Post by account_disabled on Dec 24, 2023 3:55:17 GMT -5
Athose not beginning with ABC quickly the set of sequences to be tested diminishes. These are the broad outlines of the algorithm but you can find more detailed information in the original article. Summing up We have set ourselves an objective to identify informative subsequences on a conversion act. of information subsequence using mutual information. We have a routine for generating candidate sequences with the guarantee that they are frequent PrefixSpan. This step requires a minimum frequency of appearance and a possible maximum sequence length.
The process of extracting informative sequences consists of generating candidate sequences then accepting or rejecting them according to the criterion of mutual information or to a lesser extent ordering them according to the amount of information they provide. Analytics benefits From a descriptive point Phone Number List view This work makes it possible to develop an advanced sequence exploration product to complement the navigation module. An analyst could filter the sequences according to a minimal presence and analyse the effect of such sequences on the conversion rate. Alternatively they could keep only the sequences associated with the highest lowest conversion rates and take actions to promote avoid such sequences.
Finally by setting conversion and frequency thresholds any AT Internet user could quickly identify which are the key sequences of their visitors. From a predictive point of view As part of a project to identify hesitant shoppers we began by developing a model for learning purchasing behaviour based on the simple metrics we described at the beginning of this article page views visit time number of visits etc. Then as the model was iterated we injected variables into it to indicate the presence of sequences that had been selected as informative using the procedure described above. The addition of these variables allowed us to improve our prediction metrics by to depending on the cases and they were therefore retained.
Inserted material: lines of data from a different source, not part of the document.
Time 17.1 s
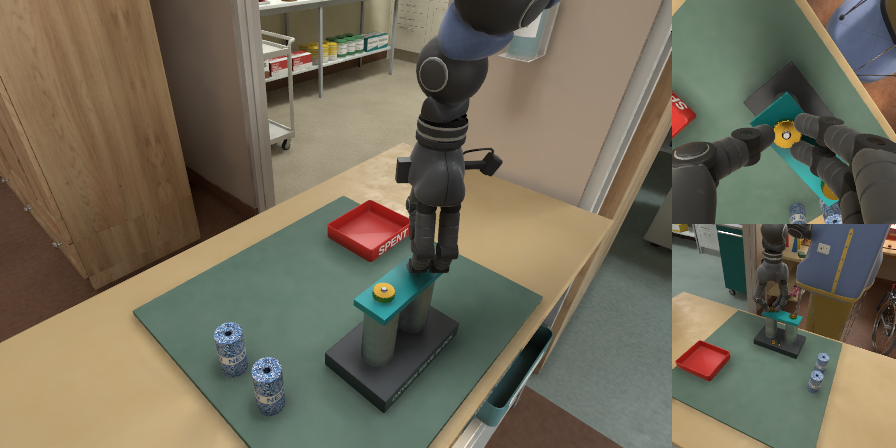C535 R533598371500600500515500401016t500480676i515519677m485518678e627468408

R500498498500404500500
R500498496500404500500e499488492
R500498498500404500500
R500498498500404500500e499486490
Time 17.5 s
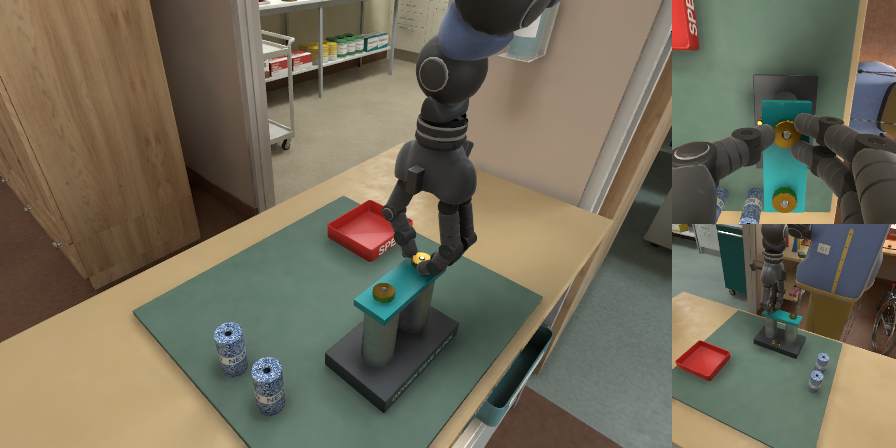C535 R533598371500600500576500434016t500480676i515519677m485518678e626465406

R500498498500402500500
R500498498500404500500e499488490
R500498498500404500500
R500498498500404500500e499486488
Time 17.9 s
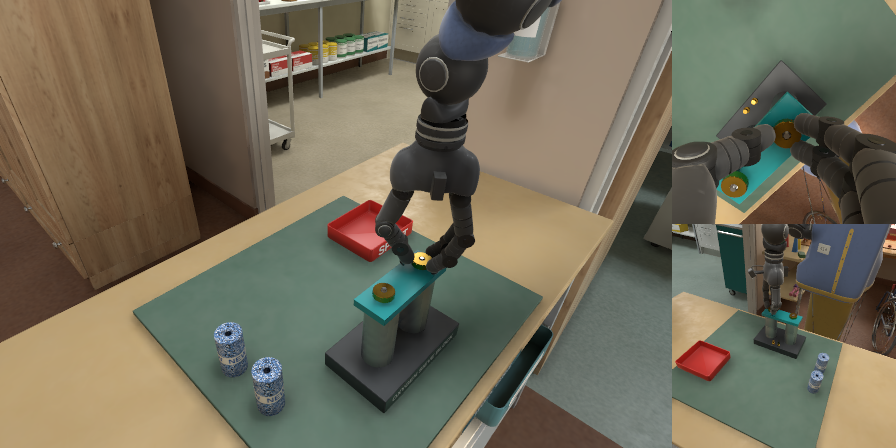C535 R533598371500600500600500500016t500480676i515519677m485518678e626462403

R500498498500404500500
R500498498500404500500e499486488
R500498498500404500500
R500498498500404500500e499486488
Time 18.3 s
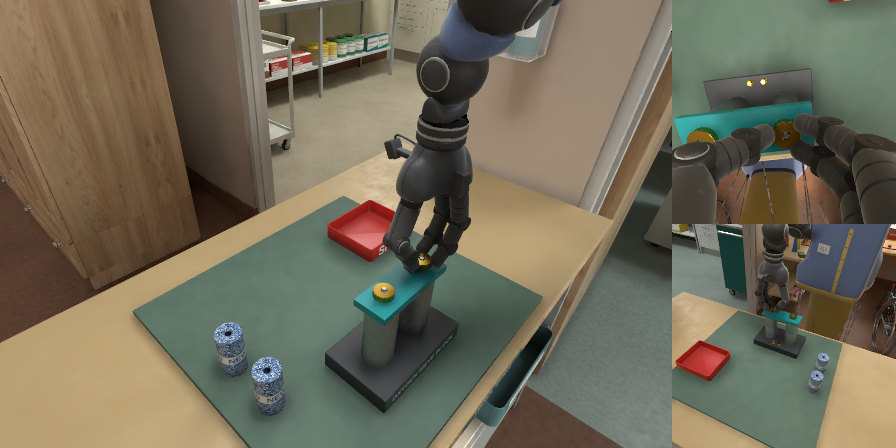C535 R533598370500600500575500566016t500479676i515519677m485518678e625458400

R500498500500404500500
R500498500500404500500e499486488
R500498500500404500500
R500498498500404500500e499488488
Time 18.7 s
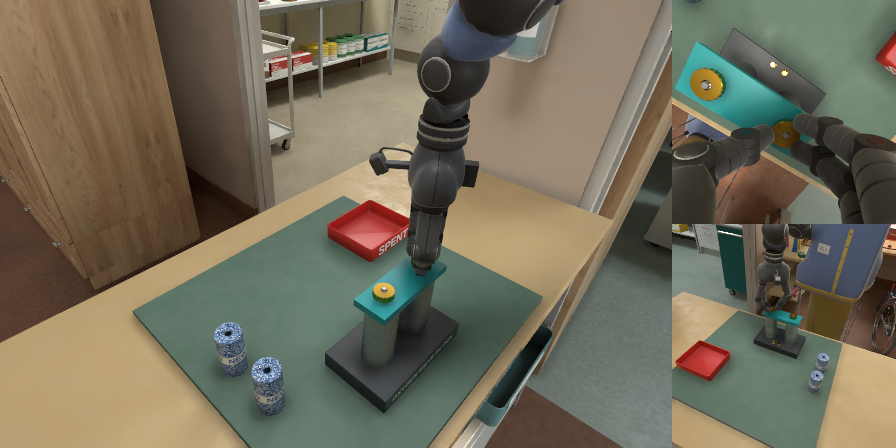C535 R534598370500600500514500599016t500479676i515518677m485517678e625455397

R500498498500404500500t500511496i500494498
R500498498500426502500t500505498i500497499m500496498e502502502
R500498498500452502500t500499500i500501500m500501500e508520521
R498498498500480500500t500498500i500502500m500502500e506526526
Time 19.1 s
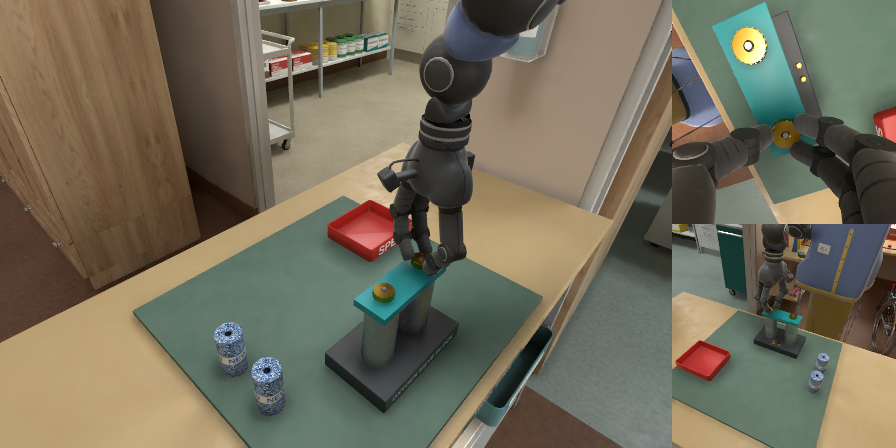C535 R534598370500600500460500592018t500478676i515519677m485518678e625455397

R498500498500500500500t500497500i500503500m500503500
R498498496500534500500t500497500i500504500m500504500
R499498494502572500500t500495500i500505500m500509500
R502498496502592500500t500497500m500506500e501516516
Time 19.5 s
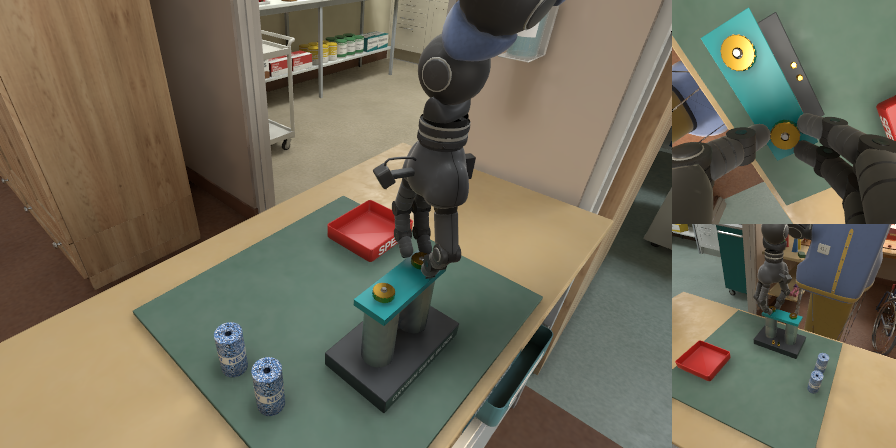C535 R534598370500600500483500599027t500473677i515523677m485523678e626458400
The process of extracting informative sequences consists of generating candidate sequences then accepting or rejecting them according to the criterion of mutual information or to a lesser extent ordering them according to the amount of information they provide. Analytics benefits From a descriptive point Phone Number List view This work makes it possible to develop an advanced sequence exploration product to complement the navigation module. An analyst could filter the sequences according to a minimal presence and analyse the effect of such sequences on the conversion rate. Alternatively they could keep only the sequences associated with the highest lowest conversion rates and take actions to promote avoid such sequences.
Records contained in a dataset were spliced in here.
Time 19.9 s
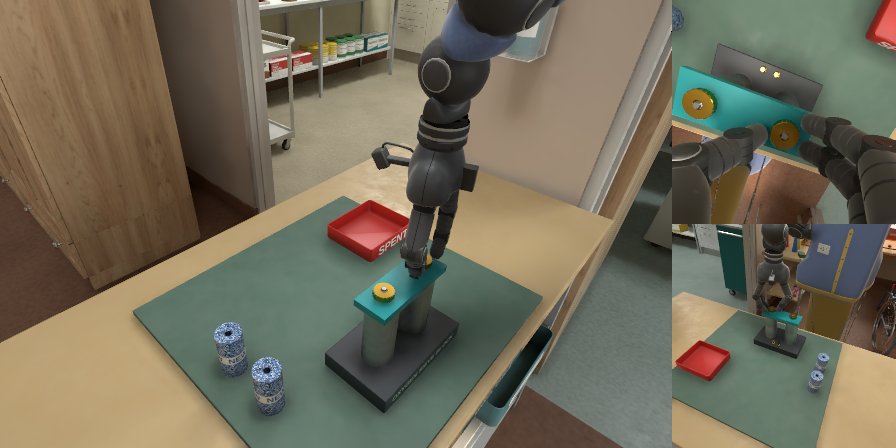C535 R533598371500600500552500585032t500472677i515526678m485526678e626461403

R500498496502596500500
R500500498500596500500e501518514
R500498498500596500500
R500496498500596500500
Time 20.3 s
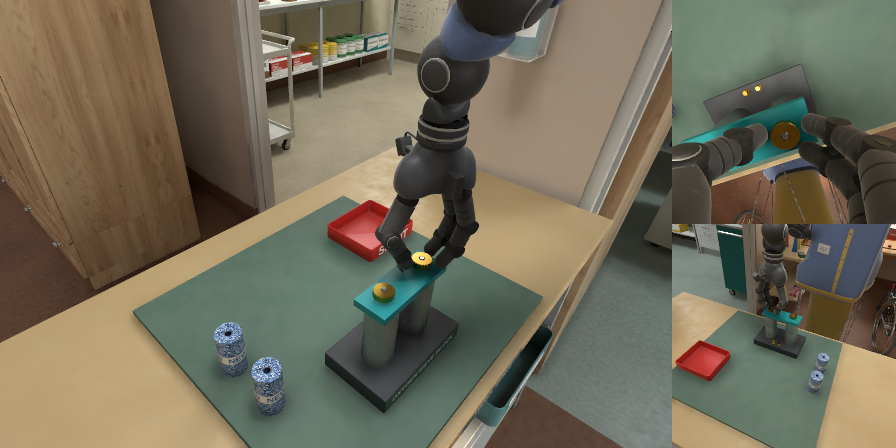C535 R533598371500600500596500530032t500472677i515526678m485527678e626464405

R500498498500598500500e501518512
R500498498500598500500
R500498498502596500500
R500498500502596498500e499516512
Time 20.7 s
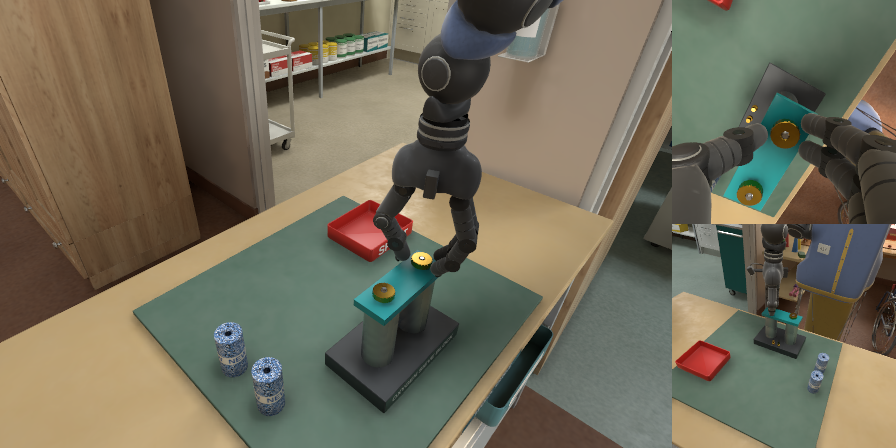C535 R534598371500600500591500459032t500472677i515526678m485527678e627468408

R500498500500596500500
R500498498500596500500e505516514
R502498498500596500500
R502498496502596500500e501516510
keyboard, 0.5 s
Finally by setting conversion and frequency thresholds any AT Internet user could quickly identify which are the key sequences of their visitors. From a predictive point of view As part of a project to identify hesitant shoppers we began by developing a model for learning purchasing behaviour based on the simple metrics we described at the beginning of this article page views visit time number of visits etc. Then as the model was iterated we injected variables into it to indicate the presence of sequences that had been selected as informative using the procedure described above. The addition of these variables allowed us to improve our prediction metrics by to depending on the cases and they were therefore retained.